Neal l'interrogea du regard.

"Ma femme n'a pas peur d'affronter des voleurs armés avec juste un sourire, mais tu ne la feras pas monter ici."

"Vertige ?"

"Oui…" Peter secoua la tête en riant. "Et franchement, je la vois mal monter l'échelle avec les talons qu'elle aime porter."

Neal rit. "Au moins, tu es sûr qu'elle ne peut pas t'échapper.

Peter finit sa bière, Neal son café, et ils retournèrent dans la pièce.

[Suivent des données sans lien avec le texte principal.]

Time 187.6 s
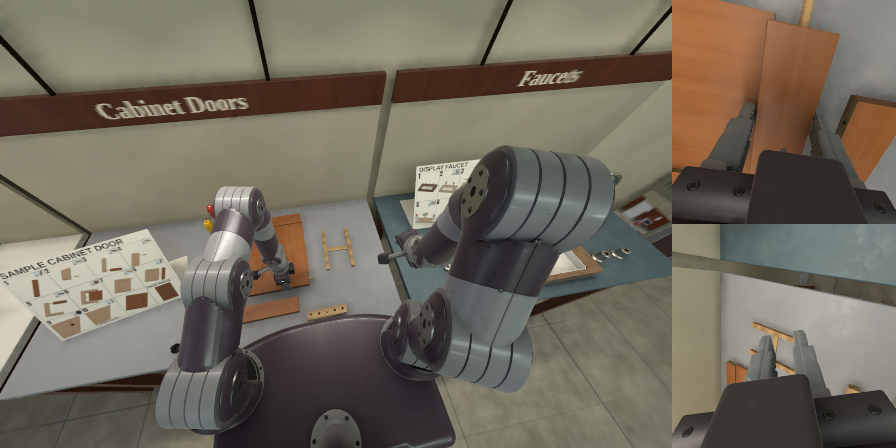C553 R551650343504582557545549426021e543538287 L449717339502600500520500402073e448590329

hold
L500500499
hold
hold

"Profite de ta liberté," lui dit Peter en composant le numéro pour appeler Elizabeth et lui dire qu'il avait retrouvé Neal. "J'appelle Mozzie pour lui demander d'apporter à dîner."

Neal le foudroya du regard. "Peter, s'il te plaît, pas toi…"

Peter lui retourna le regard et passa l'appel. Neal laissa tomber. Mozzie arriverait dans quelques heures, en attendant il avait du temps pour lui. Il lui faudrait penser à un moyen de s'excuser auprès d'Elizabeth.

Quelques jours plus tard, Elizabeth passa pour une courte visite. Apparemment Peter l'avait convaincue que Neal allait mieux et n'avait plus besoin d'une supervision constante.

"Elizabeth, je voulais te remercier pour avoir pris soin de moi, et aussi m'excuser de t'avoir effrayée quand j'ai… disparu." Il lui tendit un petit paquet.

Elizabeth l'ouvrit curieuse et resta bouche bée. Neal avait peint la vue depuis le toit au coucher du soleil. Les couleurs riches de la fin de journée semblaient sortir de la toile et éclairer la pièce.

"Neal, c'est…" apparemment elle ne trouvait pas les mots adéquats. "Merci."

"Merci à toi de t'être occupée de moi."


Neal retourna au bureau deux semaines plus tard ; le bras toujours en écharpe mais il avait convaincu Peter qu'il pouvait travailler un peu sur quelques dossiers. Il ouvrit la porte et poussa un soupir heureux. Il posa son chapeau sur son bureau et alla saluer Diana et Jones. Les agents étaient content de le revoir et lui annoncèrent en plaisantant qu'ils lui avaient laissé une sélection spéciale de cas.

"Oui, bien sûr, c'est malin…" Neal leva la tête vers le bureau de Peter. L'agent lui fit signe de monter.

"Bon retour Neal ! Alors, ça fait quoi de devoir se lever tôt pour aller travailler ?" plaisanta-t-il.

"Un vrai bonheur," confirma Neal avec un sourire satisfait. "Tu as quelque chose pour moi ?"

"Je t'ai posé quelques dossiers sur ton bureau."

"Fraudes à l'assurance ?" demanda Neal avec un sourire amusé.

"De vieux cas que je voudrais que tu étudies. Tu es confiné au bureau pour au moins quatre semaines, il faut que je t'occupe."

"D'accord, je comprends." Neal hocha la tête. "Peter, il faut que je te dise quelque chose…"

Peter fronça les sourcils, inquiet par le ton. "Oui ?"

"La prochaine fois que je suis blessé et dois être opéré… Je coupe mon émetteur et je m'enfuis."